Deborah McWhinney, the head of Citigroup's flagging personal banking and wealth management group, is leaving her post after a tumultuous two-year run following the spin-off of its Smith Barney brokerage unit in 2009.

In an internal memo from Paul Galant, the chief executive officer of Citi's global enterprise payment group and Cece Stewart, president of the firm's U.S. consumer commercial banking unit, it was announced that McWhinney will now become head of its newly created global digital merchant Acquiring group, reporting directly to Galant.

"With her substantial background in the payments industry while working at Bank of America and Visa International, Debby has a stellar reputation and an established track record of building businesses focusing on meeting client needs and delivering world-class execution," Gallant said in the memo.

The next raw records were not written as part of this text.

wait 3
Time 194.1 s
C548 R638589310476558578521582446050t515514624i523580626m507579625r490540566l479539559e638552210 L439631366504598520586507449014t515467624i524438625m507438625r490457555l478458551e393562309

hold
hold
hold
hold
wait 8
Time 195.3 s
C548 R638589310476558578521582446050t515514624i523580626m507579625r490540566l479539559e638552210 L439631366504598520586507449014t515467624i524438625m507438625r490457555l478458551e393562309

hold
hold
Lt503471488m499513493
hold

Citi officials said the GEP unit represents "one of the most strategic growth opportunities, allowing us to leverage our industry-leading wholesale and retail payment capabilities across regions and organizations."

"Debby will lead our efforts to provide comprehensive payment solutions for the world's largest global institutional clients," he added.

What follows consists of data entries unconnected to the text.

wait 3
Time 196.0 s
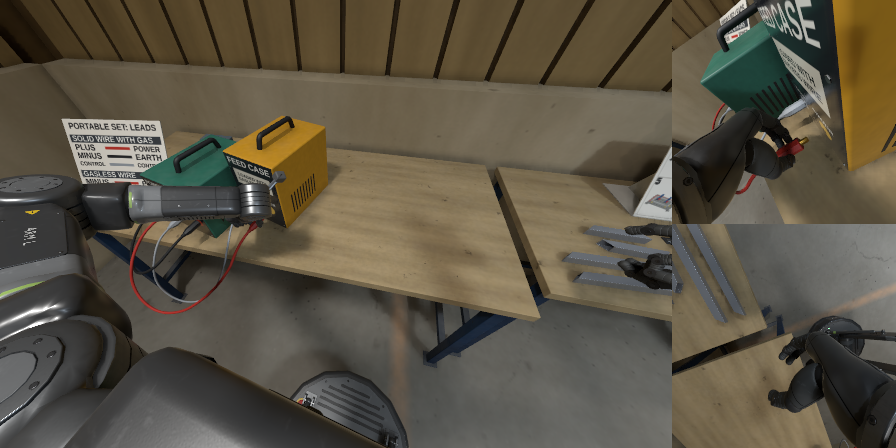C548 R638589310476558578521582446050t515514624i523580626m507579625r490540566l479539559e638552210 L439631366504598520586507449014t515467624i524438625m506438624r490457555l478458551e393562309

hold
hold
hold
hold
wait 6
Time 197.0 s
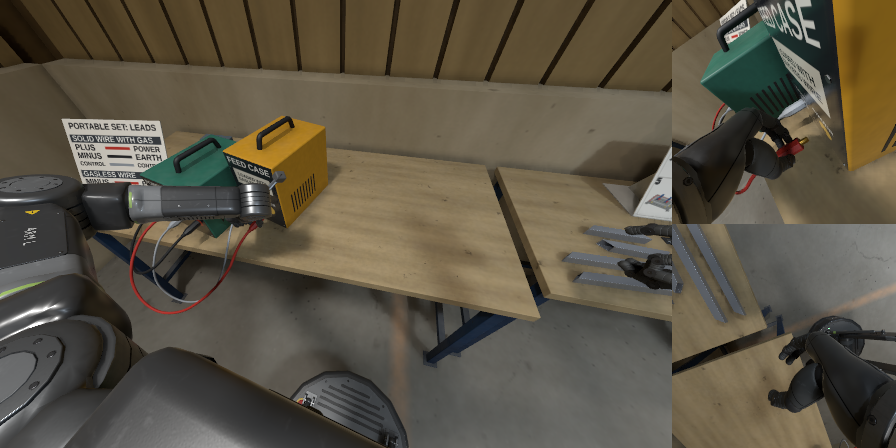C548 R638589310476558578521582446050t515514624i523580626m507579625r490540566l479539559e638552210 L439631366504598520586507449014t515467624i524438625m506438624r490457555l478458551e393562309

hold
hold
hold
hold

McWhinney, who previously spent seven years running Schwab Institutional before joining Citi in March 2009, wasted little time before making waves at Citi when she initiated a strategy to transition bank brokers from a commission model to a fee-based platform that resulted in a massive exodus of the longtime Citi brokers.

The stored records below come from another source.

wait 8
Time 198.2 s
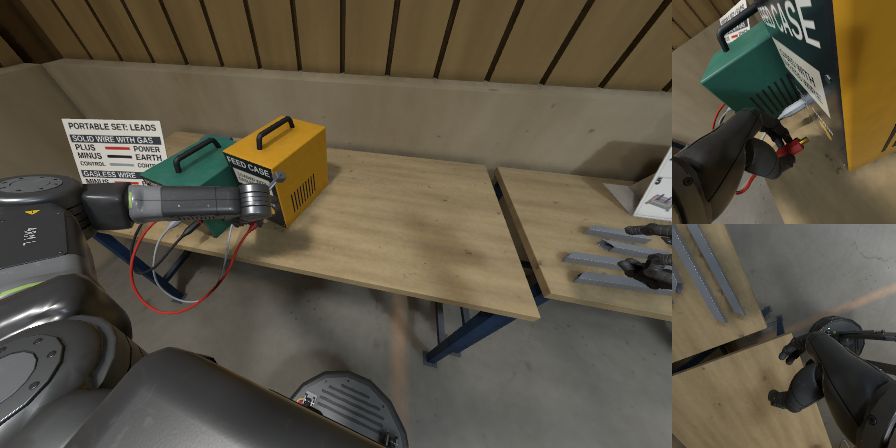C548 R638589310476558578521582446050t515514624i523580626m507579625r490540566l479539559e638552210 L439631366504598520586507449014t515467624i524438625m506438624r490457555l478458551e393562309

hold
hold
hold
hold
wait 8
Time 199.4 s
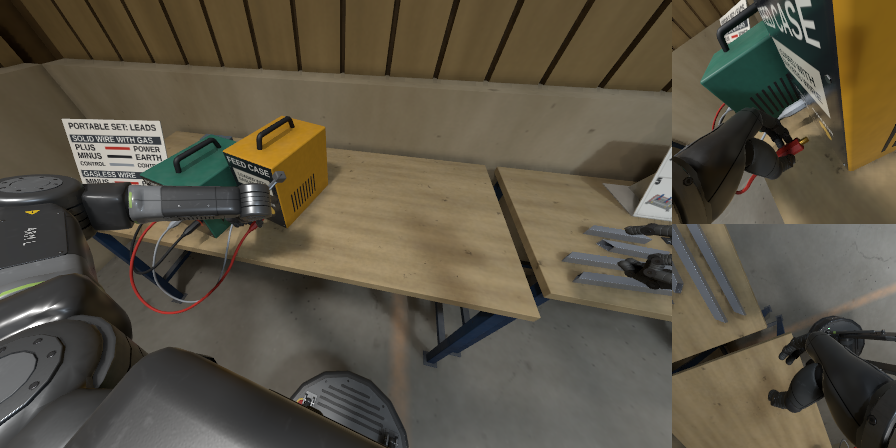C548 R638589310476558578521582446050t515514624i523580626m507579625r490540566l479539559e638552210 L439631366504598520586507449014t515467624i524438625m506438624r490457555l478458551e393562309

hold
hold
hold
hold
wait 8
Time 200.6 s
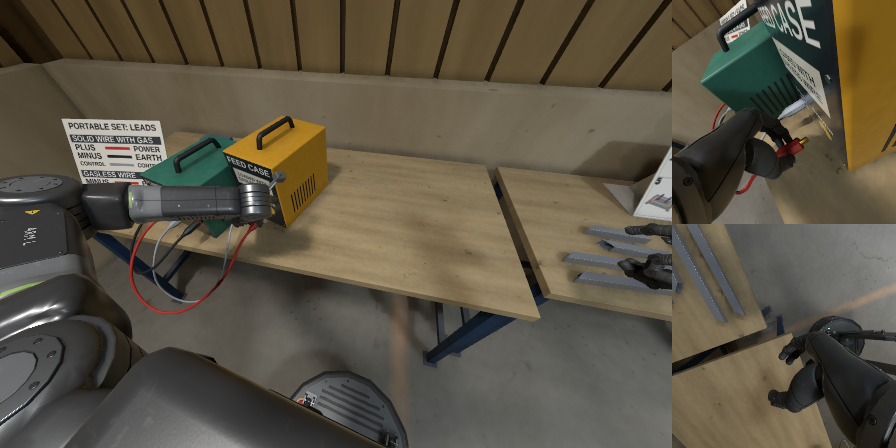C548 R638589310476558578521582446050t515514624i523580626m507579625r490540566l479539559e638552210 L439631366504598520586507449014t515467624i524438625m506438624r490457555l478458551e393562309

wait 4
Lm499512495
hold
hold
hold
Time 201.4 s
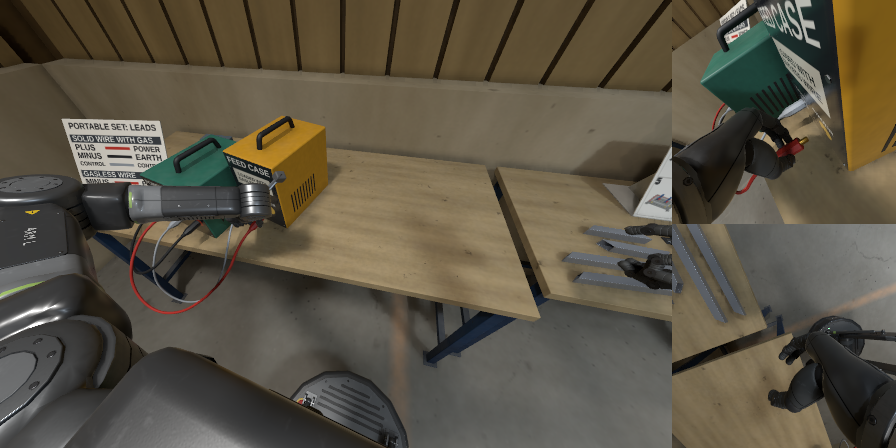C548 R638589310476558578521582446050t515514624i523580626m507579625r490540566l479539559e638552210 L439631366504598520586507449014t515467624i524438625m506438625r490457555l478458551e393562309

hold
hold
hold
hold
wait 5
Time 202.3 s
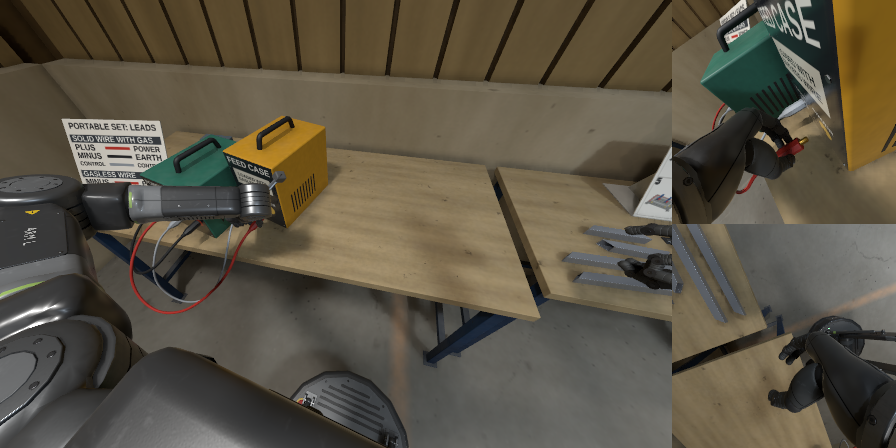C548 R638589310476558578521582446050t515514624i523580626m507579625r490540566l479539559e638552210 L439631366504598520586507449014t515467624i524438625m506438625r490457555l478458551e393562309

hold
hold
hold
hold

Citi's roster of bank advisers fell from 553 in June 2009 to just over 300 in February before, according to Citi, rebounding to about 400 financial advisers and consultants today.

Despite widespread criticism of her attempt to "Schwabify" Citi's once-thriving wealth management unit, McWhinney stuck to her guns and established teams of four to 12 advisers to promote a more "entrepreneurial" approach.

In May, McWhinney told American Banker sister publication Bank Investment Consultant she felt the transition to a fee-only structure was going smoothly and positioned Citi for strong growth in the future.

"I've been very pleased with the growth of our advisory assets," she said at the time, adding that average account sizes were increasing and the "number of households with over $200,000 in assets is up significantly year over year, and that's after downsizing some people and after attrition."

Galant, in the memo, praised McWhinney for leading the personal banking and wealth management unit through "massive industry and regulatory changes" and credited her for positing the business for future growth.

"Over the past two years, Debby has done an excellent job of setting a strategy and driving execution for Citi's personal banking and wealth management business, building tremendous momentum in products, risk and wealth management," he said.

As to who will now head up Citi's personal banking and wealth management group, Stewart told RegisteredRep that no successor has been named, no timeframe for selecting a replacement has been established and the firm would take it's time to make sure it finds the right person.

Another component of McWhinney's mandate, besides shifting from a commission-based to fee-based approach and creating teams of four to 12 advisors to manage client portfolios, included a referral program under which Citi would pocket a fee — reportedly 25 basis points — on assets referred to outside RIAs.

That portion of the overarching strategy, according to Citi spokesman Sean Kevelighan, is now "on hold" pending comments from the Labor Department as it works to issue guidance to the financial services industry pertaining to separating retirement and non-retirement assets under the Employee Retirement Income Security Act of 1974.

However, Kevelighan said, for Citi advisors and clients, it's still business as usual as the company embarks on a search for a replacement.

"With new leadership, you can expect change but the overall strategy, including the team approach, will remain the same," he said.